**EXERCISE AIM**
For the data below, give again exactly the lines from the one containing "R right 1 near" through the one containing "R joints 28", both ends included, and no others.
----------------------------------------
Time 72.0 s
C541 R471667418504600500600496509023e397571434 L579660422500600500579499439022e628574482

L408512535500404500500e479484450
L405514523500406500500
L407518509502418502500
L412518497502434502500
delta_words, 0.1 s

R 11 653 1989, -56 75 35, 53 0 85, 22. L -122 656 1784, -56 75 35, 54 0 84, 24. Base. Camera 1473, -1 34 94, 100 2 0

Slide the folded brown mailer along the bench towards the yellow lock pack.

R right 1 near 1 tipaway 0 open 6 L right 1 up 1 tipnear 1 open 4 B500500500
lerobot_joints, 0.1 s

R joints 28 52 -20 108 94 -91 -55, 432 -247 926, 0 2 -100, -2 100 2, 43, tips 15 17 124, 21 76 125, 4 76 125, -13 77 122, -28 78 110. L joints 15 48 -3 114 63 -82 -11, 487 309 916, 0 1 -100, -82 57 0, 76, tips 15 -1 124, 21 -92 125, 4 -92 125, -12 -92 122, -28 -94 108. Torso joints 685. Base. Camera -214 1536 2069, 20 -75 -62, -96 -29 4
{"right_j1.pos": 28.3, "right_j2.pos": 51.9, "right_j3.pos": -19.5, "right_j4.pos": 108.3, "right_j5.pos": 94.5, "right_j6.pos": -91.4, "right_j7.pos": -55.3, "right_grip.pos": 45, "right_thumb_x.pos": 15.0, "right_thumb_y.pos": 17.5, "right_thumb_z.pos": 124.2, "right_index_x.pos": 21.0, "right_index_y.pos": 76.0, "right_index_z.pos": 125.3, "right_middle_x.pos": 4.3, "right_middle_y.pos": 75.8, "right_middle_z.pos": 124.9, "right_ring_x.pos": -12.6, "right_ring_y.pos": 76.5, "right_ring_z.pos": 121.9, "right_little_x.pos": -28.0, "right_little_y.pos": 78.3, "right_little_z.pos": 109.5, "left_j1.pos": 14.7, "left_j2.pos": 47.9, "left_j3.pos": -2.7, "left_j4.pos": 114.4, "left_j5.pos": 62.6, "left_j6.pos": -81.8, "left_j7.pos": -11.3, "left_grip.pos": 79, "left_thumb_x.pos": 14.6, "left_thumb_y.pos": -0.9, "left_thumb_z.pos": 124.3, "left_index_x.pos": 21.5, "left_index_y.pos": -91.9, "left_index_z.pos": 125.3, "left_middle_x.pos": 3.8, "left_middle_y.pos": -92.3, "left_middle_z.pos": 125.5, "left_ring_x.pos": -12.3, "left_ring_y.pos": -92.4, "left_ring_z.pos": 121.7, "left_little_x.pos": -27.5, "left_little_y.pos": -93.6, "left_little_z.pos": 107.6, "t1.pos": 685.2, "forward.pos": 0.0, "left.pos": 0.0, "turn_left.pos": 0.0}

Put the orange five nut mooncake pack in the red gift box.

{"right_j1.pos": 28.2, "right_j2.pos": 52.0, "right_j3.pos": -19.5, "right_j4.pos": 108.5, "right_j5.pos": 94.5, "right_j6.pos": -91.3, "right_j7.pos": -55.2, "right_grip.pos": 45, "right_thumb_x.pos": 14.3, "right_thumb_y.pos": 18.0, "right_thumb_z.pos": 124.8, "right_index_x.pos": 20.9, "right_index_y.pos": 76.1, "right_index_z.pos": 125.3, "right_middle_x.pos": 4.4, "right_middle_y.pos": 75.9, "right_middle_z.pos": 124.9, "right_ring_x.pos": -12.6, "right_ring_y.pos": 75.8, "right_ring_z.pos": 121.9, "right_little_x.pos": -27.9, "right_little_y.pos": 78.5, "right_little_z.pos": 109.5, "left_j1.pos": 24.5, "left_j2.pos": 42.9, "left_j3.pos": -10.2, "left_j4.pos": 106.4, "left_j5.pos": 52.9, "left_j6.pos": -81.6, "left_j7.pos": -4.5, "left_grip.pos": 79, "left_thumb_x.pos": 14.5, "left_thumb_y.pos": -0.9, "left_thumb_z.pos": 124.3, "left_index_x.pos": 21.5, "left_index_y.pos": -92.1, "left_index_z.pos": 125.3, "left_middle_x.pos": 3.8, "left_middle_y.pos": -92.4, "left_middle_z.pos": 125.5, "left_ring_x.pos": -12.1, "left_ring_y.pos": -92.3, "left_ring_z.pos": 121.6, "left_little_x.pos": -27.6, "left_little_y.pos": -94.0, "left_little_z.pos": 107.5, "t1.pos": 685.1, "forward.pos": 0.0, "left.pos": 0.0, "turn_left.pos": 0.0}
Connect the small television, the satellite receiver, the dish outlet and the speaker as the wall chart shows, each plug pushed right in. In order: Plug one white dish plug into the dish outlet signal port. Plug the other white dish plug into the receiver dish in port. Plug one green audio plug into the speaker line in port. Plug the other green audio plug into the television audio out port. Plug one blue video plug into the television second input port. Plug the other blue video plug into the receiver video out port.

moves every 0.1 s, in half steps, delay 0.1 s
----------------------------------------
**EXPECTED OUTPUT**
R right 1 near 1 tipaway 0 open 6 L right 1 up 1 tipnear 1 open 4 B500500500
lerobot_joints, 0.1 s

R joints 28 52 -20 108 94 -91 -55, 432 -247 926, 0 2 -100, -2 100 2, 43, tips 15 17 124, 21 76 125, 4 76 125, -13 77 122, -28 78 110. L joints 15 48 -3 114 63 -82 -11, 487 309 916, 0 1 -100, -82 57 0, 76, tips 15 -1 124, 21 -92 125, 4 -92 125, -12 -92 122, -28 -94 108. Torso joints 685. Base. Camera -214 1536 2069, 20 -75 -62, -96 -29 4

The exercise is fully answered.